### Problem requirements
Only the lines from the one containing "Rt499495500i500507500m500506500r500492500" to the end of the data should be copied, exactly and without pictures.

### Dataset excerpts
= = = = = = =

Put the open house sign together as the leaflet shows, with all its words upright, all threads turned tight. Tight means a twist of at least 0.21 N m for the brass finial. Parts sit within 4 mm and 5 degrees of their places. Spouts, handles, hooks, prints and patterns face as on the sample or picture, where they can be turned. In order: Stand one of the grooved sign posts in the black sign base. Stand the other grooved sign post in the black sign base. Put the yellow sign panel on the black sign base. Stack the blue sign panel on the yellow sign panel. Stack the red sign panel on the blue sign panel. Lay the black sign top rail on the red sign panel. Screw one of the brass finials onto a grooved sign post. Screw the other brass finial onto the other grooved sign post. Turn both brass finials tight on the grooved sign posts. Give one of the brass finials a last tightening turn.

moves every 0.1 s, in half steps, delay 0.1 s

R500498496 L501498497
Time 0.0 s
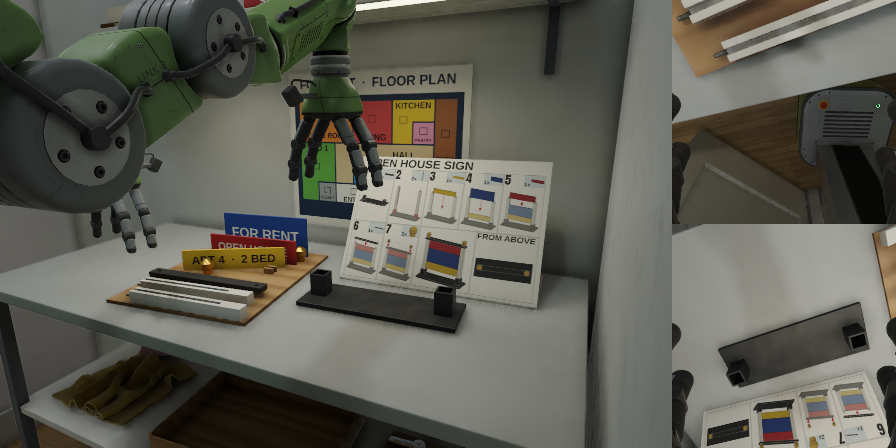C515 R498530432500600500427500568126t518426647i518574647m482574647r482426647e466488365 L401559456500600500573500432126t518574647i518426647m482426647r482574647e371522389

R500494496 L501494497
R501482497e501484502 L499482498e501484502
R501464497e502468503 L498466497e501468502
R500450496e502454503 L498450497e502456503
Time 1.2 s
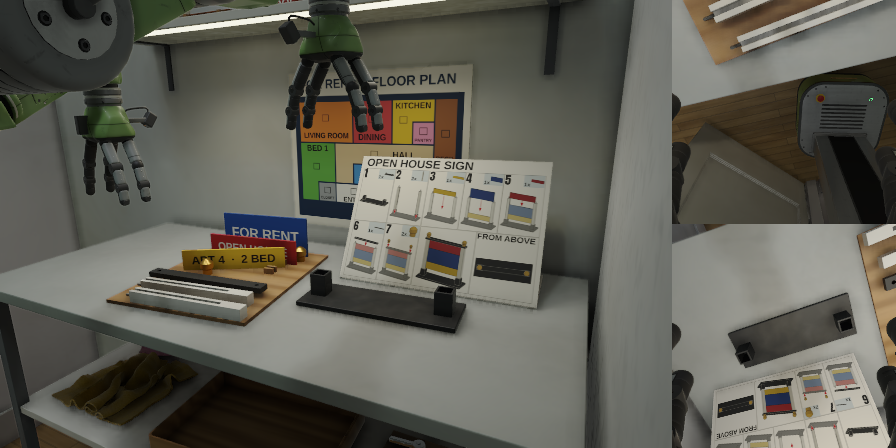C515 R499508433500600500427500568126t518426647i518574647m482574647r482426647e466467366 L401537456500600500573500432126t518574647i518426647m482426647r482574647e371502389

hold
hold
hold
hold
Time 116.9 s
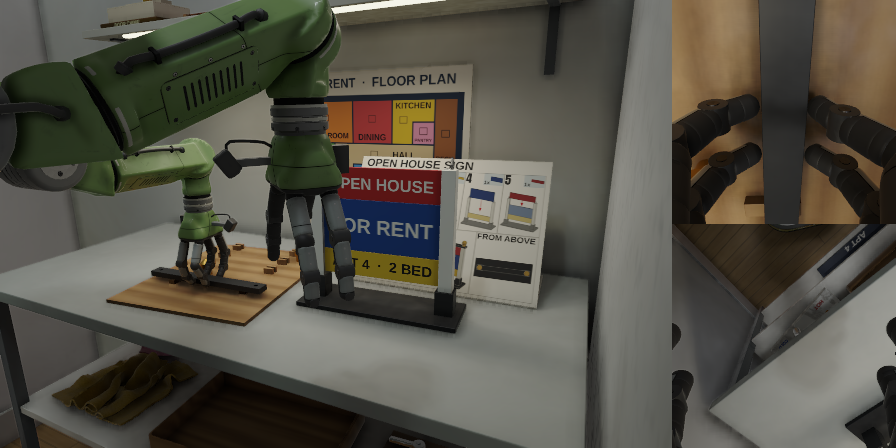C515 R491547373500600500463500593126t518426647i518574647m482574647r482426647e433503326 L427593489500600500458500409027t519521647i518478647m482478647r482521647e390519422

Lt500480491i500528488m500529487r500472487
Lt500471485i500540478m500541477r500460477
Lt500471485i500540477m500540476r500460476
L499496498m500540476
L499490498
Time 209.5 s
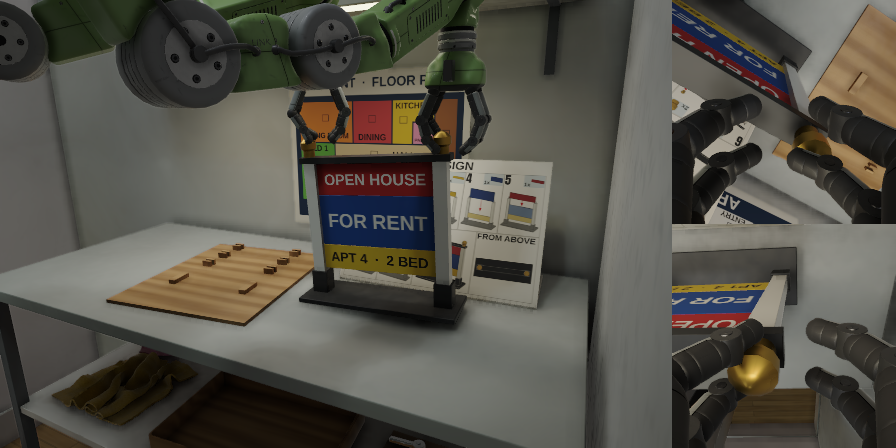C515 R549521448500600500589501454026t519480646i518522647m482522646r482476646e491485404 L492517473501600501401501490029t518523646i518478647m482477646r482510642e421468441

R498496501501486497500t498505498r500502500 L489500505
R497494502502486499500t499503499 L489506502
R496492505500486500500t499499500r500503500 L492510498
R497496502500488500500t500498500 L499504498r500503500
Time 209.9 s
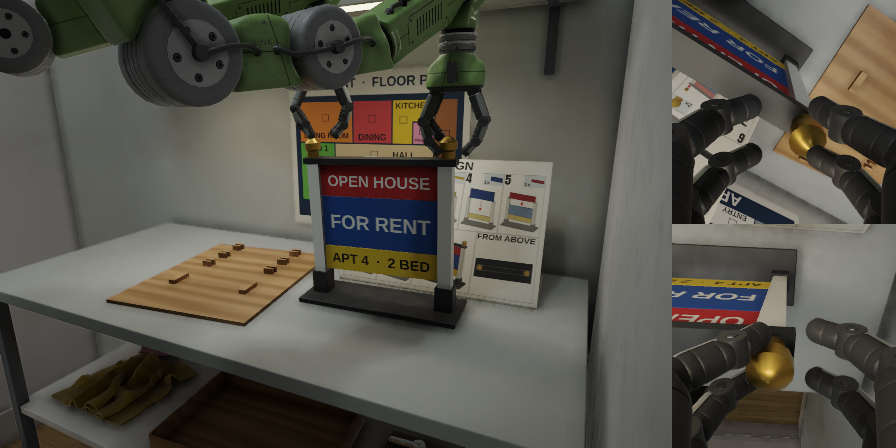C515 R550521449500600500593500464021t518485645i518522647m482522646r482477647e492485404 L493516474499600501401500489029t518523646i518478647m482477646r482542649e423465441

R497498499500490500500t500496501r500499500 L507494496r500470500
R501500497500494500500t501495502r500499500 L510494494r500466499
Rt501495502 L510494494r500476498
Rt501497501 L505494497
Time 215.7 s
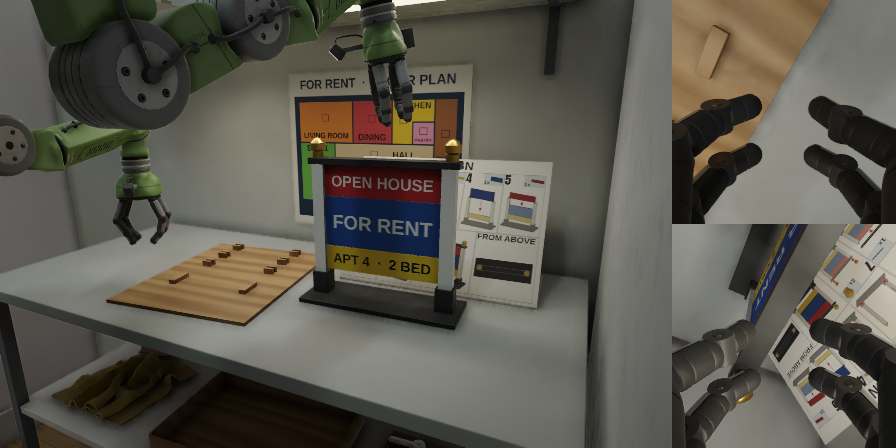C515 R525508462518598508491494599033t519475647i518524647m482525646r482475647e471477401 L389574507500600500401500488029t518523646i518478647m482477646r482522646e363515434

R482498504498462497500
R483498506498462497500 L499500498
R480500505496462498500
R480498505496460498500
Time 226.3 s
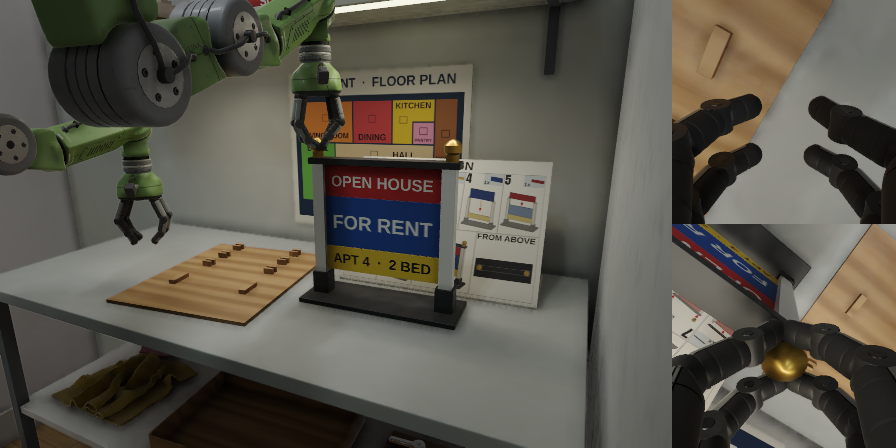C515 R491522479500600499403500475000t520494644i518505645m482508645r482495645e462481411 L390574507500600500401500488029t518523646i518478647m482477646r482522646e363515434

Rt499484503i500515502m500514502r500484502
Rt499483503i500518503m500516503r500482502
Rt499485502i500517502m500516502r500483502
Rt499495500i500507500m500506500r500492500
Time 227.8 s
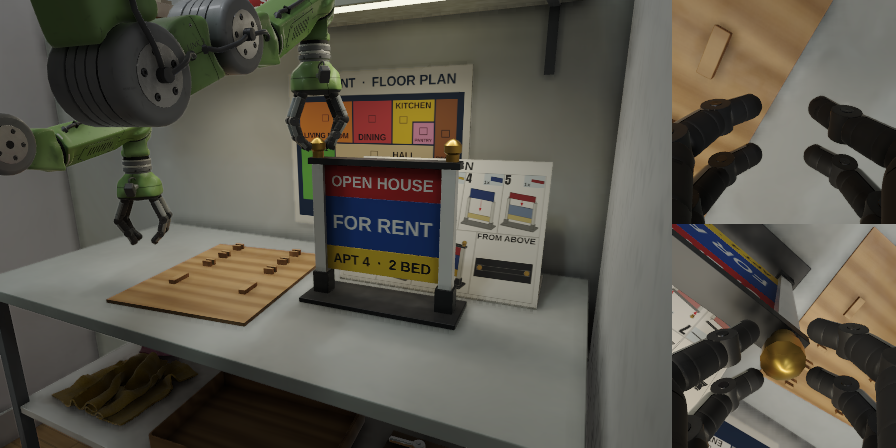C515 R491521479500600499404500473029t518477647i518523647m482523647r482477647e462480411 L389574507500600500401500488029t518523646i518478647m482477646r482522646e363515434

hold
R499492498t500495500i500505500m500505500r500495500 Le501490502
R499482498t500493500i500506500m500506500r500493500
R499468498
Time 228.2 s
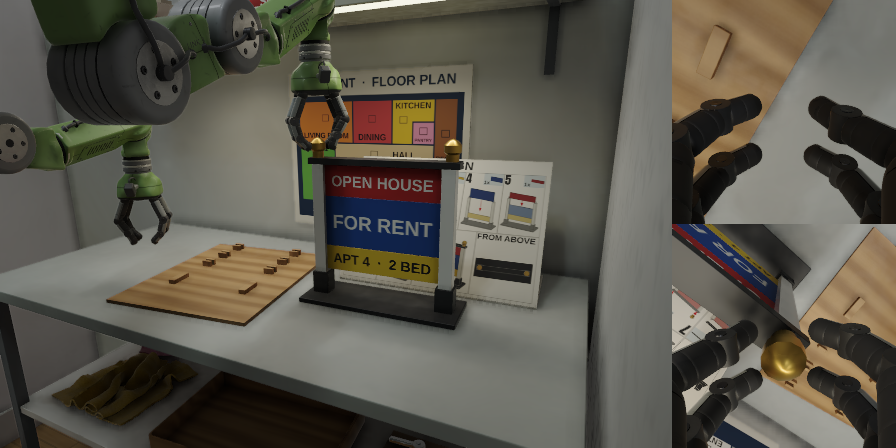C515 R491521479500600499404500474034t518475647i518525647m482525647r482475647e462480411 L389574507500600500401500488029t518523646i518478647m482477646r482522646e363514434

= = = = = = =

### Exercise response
Rt499495500i500507500m500506500r500492500
Time 227.8 s
C515 R491521479500600499404500473029t518477647i518523647m482523647r482477647e462480411 L389574507500600500401500488029t518523646i518478647m482477646r482522646e363515434

hold
R499492498t500495500i500505500m500505500r500495500 Le501490502
R499482498t500493500i500506500m500506500r500493500
R499468498
Time 228.2 s
C515 R491521479500600499404500474034t518475647i518525647m482525647r482475647e462480411 L389574507500600500401500488029t518523646i518478647m482477646r482522646e363514434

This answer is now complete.